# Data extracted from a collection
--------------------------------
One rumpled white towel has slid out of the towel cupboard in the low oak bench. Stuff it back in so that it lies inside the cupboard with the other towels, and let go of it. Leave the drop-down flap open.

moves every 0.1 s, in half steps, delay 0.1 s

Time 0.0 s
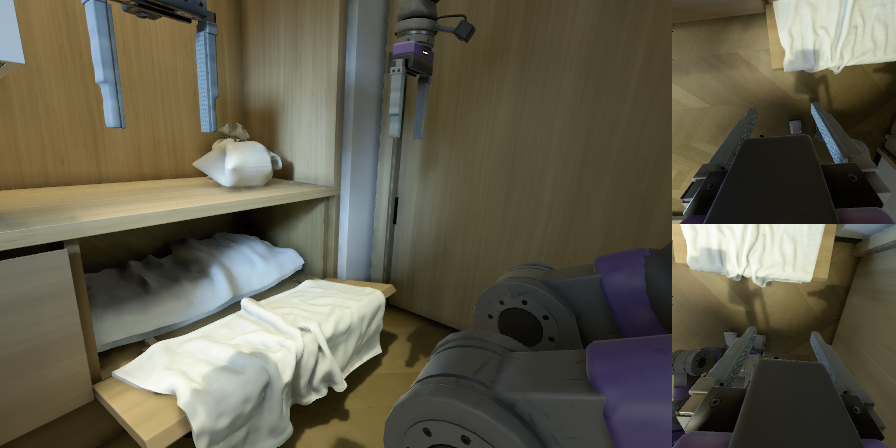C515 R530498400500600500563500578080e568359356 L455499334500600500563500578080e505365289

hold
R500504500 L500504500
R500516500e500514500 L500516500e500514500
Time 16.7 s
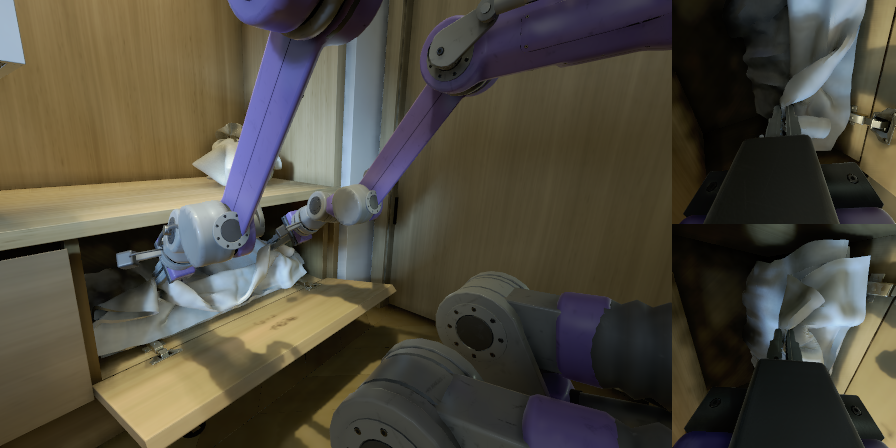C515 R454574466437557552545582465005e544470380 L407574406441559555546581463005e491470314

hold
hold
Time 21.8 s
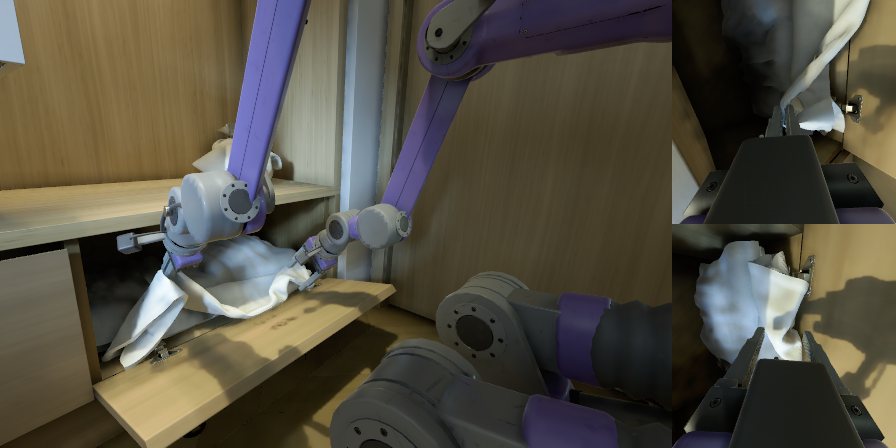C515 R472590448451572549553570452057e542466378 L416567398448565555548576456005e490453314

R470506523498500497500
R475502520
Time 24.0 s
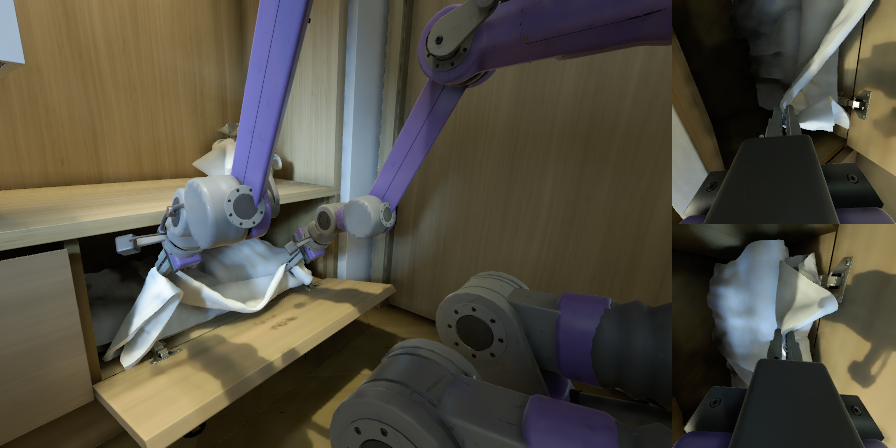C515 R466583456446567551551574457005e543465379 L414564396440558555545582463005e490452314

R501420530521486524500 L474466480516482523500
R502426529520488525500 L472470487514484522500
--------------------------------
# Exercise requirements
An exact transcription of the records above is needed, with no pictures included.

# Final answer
One rumpled white towel has slid out of the towel cupboard in the low oak bench. Stuff it back in so that it lies inside the cupboard with the other towels, and let go of it. Leave the drop-down flap open.

moves every 0.1 s, in half steps, delay 0.1 s

Time 0.0 s
C515 R530498400500600500563500578080e568359356 L455499334500600500563500578080e505365289

hold
R500504500 L500504500
R500516500e500514500 L500516500e500514500
Time 16.7 s
C515 R454574466437557552545582465005e544470380 L407574406441559555546581463005e491470314

hold
hold
Time 21.8 s
C515 R472590448451572549553570452057e542466378 L416567398448565555548576456005e490453314

R470506523498500497500
R475502520
Time 24.0 s
C515 R466583456446567551551574457005e543465379 L414564396440558555545582463005e490452314

R501420530521486524500 L474466480516482523500
R502426529520488525500 L472470487514484522500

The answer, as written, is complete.